United Kingdom

Details

  • Service: Tax
  • Industry: Financial Services, Insurance
  • Type: Business and industry issue
  • Date: 01/05/2012

Insurance business transfers in the new life tax regime 

The new life insurance tax regime makes some major changes to the tax treatment of insurance business transfers. This means that groups will have to reassess their restructuring processes and analysis of tax risk when planning transactions due to take place after 31 December 2012 and also for those due to take place this year, that may slip into 2013.

Outline of key issues 

The tax treatment and clearance process for Part VII transfers in the existing regime is well known, albeit complex, but the new regime raises a number of uncertainties which are likely to exist until companies have tested the new legislation and HMRC’s attitude to the TAAR in particular.  Combined with the likely increase in sector consolidation driven by Solvency II, this could give rise to an increased risk for companies.

 

Some of the key issues are discussed below.

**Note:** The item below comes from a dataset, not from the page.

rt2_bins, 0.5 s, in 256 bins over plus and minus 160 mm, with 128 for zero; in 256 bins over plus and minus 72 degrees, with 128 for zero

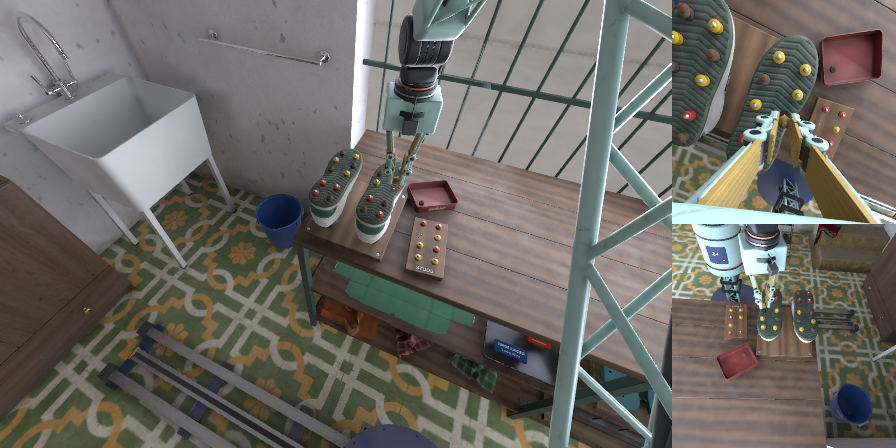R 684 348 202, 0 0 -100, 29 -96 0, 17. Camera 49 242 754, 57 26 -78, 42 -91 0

  • Policyholder tax attributes may now be caught by the TAAR, which is a significant difference from the existing legislation - which only looks at shareholder profit. It means that friendly societies and mutuals may find they now need to apply for TAAR clearance.
  • In terms of ascertaining whether there is a tax advantage, there is no time constraint to be applied when looking forwards into the new regime for arrangements entered into with a connection to the scheme.
  • Schemes that might previously have been cleared under the TAAR, may now be challenged. Care will need to be taken that all documents prepared in connection with the scheme fairly reflect the main purposes of the scheme, so that if there is a tax benefit, its importance compared with other benefits can be clearly demonstrated.

 

 

Intra-group transfers 

  • The intention is that, for intra-group transfers, the impact of the transfer itself should be neutral from a tax perspective. Whether the Finance Bill achieves this is unclear and may depend on how the legislation is ultimately interpreted.
  • Non-BLAGAB losses transferred will, in future, be streamed as they will follow the normal trade loss rules. This will require tracking of profits as they emerge in the transferee.

 

Third party transfers

  • Any profits on the transfer of PVIF will be taxed immediately in the transferor and, although the amortisation should be deductible in the transferee, this creates a significant timing mismatch.

 

General

  • How the Part VII transfer is accounted for in the statutory accounts will now drive the tax issues that will arise. This is a complex area and tax departments will need to work closely with their finance colleagues in order to understand the different possible accounting options and the related tax implications.

 

What should companies do?

  • The project team should engage with tax early in the process.
  • The main purposes of the scheme should be clearly and fairly documented.
  • Discuss the likely impact of the TAAR with HMRC at an early stage so that risks can be identified and monitored.
  • And finally, don’t forget all the other aspects that need to be dealt with – VAT, stamp duties, overseas aspects and policyholder and pension compliance.

 

Overall, the expectation is that the new regime should simplify the tax treatment of transfers of business – the removal of the investment reserve and inadmissible assets should contribute to this. However, we view the widening of the scope of the TAAR as introducing further challenges in managing the clearance process in the context of the project and court timetables and this will need careful planning.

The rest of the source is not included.